To fully evaluate the microstructure evolution around the crack tip of the sample, the cyclic loading process was extended from two times to ten times. The force–distance curve of Ni under ten times of cyclic loading is shown in Figure 5 with a sample tension distance of the first cyclic loading of 3 nm and subsequent compression and tension distances of 1.5 nm. The letters a–f represent the observation position for the crack growth diagrams shown in Figure 6a–f.

[2190-4286-9-93-5]

Figure 5: Force–distance curve of Ni under ten times of cyclic loading, where the first tension distance of the sample was 3 nm, and the subsequent compression and tension distances were 1.5 nm. The letters a–f represent the observation positions for the crack growth diagrams in Figure 6.

[2190-4286-9-93-6]

Figure 6: Crack growth and expansion diagrams of Ni corresponding to the observation positon a–f annotated in Figure 5.

From Figure 5, the maximum force appeared in the first cycle, and the variations in the force–distance curve tended to be stable after the fifth loading cycle. From the crack growth diagrams shown in Figure 6, each cyclic loading leads to a rapid fracture of the cracks inside the sample. Furthermore, the crack slightly expanded during compression. As the sample was not compressed to the initial position, coalescence was not observed, and the split occurred more rapidly. The sample completely split after the fifth cyclic loading (Figure 6f).
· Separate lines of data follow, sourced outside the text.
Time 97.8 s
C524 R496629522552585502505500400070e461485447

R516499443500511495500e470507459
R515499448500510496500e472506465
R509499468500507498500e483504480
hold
The following paragraph will focus on the crack growth and expansion for single-crystal Fe under cyclic loading. Figure 7 shows the force–distance curve of Fe under two times of cyclic loading at sample tension and compression distances of 3 nm. Compared with the force–distance curve of Ni, the curve of Fe shows that the maximum force generated from the first tension loading is greater than that from the second tension loading. This result is different from that observed for Ni. In the microstructure evolution around the crack tip of Fe for the first cyclic loading, with increasing tension distance, a slip along the [−110] orientation was observed (Figure 8a,b). Similar to the case of Ni, the slip also caused the split of the atomic stress field around the crack tip and the suppression of the crack growth for Fe. This observation is in good agreement with that of Ma et al. [11]. Previously, Vatne et al. [18] have indicated that a blunting of the crack tip and the growth of the defect holes are observed during tension loading. This result is similar to that observed in Figure 8c. This crack growth variation of Fe was similar to that of Ni because of their similar atomic orientations. When the sample was under complete tension (Figure 8d), the growth of the hole was more obvious. In addition, the stress in the slip did not limit the growth of the cracks observed at the start of tension loading [22,24]. During compression loading (Figure 8e–g), the original small hole grew into the shape shown within the red circle of Figure 8e. As can be observed in Figure 8f, with increasing distance, the split parts shown in Figure 8e coalesced. However, the interior of the sample still retained defect holes. With the completion of the first cyclic loading (Figure 8g) the internal defect holes did not disappear but slightly decreased [7].

[2190-4286-9-93-7]

Figure 7: Force–distance curve of Fe under two times of cyclic loading, where the tension and compression distances of the sample are 3 nm.

[2190-4286-9-93-8]

Figure 8: Crack growth and expansion diagrams of Fe under the first cyclic loading at different moving distances. The crack length is 240 Å at a tension distance of 3 nm.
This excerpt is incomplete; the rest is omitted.